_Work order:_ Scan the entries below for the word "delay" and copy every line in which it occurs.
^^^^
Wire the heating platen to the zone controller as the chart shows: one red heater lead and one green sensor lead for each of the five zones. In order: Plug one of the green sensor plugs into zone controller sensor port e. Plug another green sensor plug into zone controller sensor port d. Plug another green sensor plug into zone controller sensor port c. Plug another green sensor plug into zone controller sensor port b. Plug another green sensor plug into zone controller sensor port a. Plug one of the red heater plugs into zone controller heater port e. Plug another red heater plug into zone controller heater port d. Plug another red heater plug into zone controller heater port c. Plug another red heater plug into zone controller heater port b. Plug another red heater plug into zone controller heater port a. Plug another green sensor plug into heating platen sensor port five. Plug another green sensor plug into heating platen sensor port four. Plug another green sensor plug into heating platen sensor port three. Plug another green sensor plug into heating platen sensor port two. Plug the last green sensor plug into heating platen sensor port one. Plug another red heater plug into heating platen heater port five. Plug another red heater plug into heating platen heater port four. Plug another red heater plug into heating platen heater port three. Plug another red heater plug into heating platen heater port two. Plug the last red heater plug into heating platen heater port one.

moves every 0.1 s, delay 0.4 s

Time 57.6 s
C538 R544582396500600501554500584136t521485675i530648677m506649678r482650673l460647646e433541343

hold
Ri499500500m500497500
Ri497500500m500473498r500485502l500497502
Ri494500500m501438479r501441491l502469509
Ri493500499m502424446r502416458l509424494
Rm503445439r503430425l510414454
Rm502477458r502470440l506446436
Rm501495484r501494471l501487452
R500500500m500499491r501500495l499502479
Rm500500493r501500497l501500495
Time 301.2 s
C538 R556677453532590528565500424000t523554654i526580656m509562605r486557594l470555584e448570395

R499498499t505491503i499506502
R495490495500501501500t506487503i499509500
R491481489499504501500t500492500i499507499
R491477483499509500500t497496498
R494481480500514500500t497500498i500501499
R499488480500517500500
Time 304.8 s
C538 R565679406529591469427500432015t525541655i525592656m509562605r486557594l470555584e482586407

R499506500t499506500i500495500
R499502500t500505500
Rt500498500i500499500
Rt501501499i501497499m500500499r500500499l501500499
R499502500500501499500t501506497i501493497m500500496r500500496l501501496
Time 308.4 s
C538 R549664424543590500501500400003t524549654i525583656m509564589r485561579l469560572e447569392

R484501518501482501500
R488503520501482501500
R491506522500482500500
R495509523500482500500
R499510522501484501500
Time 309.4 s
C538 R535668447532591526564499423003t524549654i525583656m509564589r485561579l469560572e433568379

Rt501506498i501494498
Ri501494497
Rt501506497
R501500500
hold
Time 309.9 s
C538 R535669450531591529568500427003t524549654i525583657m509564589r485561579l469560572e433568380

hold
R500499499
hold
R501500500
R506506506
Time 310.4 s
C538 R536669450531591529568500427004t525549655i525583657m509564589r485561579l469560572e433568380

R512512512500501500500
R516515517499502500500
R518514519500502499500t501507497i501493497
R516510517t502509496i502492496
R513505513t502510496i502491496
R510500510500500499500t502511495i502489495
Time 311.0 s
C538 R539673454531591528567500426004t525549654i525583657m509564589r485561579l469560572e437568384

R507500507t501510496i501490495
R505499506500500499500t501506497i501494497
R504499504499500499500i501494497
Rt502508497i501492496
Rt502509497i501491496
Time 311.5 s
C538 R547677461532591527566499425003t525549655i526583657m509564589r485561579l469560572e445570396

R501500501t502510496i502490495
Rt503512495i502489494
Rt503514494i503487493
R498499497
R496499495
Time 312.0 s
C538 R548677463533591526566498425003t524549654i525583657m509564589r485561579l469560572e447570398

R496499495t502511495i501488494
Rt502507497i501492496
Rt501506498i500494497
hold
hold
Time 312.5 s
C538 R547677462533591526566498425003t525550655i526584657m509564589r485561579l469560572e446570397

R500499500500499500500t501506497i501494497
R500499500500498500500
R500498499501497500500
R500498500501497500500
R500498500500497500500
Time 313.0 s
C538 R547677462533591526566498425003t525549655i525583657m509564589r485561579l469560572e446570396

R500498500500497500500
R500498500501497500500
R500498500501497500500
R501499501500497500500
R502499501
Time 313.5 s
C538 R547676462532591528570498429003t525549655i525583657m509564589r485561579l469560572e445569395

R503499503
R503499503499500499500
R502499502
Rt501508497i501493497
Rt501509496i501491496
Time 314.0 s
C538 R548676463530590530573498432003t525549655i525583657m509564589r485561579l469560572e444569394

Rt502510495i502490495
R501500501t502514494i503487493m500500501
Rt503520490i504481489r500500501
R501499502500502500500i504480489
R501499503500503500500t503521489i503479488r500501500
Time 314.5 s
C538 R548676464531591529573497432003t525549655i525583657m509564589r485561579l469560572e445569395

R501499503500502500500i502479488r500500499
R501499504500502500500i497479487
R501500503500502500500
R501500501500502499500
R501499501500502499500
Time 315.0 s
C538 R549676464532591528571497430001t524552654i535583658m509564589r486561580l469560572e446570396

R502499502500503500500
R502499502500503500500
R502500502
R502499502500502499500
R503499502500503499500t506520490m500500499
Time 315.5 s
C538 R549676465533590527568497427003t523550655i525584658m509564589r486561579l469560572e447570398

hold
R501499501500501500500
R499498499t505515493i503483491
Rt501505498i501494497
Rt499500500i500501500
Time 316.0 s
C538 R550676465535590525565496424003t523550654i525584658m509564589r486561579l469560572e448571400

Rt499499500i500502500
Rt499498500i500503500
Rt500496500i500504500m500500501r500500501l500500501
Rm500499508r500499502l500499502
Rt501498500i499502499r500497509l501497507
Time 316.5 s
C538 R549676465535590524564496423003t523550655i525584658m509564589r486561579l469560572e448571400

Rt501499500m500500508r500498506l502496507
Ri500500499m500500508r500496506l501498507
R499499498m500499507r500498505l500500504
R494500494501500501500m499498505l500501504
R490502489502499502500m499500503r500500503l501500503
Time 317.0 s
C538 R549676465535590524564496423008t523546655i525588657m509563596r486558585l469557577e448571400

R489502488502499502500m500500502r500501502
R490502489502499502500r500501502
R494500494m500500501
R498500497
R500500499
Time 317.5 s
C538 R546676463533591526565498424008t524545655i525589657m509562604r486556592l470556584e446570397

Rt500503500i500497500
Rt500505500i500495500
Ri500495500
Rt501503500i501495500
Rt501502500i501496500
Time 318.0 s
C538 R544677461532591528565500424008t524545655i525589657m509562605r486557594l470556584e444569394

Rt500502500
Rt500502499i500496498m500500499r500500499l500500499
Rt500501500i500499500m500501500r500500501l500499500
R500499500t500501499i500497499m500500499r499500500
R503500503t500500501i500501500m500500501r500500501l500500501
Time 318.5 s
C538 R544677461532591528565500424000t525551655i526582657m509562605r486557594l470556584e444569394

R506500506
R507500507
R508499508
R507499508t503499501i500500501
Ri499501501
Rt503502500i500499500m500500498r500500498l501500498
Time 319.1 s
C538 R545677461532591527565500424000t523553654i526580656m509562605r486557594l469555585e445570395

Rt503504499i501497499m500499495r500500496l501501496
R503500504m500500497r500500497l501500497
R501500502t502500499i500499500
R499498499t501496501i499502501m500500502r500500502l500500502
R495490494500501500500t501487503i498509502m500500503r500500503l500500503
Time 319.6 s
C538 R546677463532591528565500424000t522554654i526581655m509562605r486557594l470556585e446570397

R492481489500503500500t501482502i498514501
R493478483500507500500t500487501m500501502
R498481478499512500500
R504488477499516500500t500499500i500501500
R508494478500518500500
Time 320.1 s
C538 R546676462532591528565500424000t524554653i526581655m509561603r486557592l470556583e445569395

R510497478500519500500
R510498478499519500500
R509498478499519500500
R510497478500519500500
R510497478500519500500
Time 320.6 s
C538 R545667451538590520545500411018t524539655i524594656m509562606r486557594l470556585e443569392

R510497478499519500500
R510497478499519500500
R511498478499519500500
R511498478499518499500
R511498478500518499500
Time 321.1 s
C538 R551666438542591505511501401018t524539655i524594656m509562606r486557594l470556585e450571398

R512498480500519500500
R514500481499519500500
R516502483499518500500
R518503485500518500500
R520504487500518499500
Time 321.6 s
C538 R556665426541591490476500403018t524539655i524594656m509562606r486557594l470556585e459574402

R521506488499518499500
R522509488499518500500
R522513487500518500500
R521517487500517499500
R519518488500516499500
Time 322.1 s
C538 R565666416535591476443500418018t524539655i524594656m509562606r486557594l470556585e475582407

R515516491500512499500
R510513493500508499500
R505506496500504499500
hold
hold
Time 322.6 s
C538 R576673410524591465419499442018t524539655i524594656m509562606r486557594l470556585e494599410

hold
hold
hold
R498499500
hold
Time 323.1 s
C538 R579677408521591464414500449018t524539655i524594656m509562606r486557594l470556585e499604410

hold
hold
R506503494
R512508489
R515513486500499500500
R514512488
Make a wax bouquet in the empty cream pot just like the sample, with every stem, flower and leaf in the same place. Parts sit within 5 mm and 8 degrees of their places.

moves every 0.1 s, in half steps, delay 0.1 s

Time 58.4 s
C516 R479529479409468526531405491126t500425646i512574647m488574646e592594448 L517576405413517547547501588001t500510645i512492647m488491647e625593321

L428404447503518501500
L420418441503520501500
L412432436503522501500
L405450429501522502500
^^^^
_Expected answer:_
moves every 0.1 s, delay 0.4 s
moves every 0.1 s, in half steps, delay 0.1 s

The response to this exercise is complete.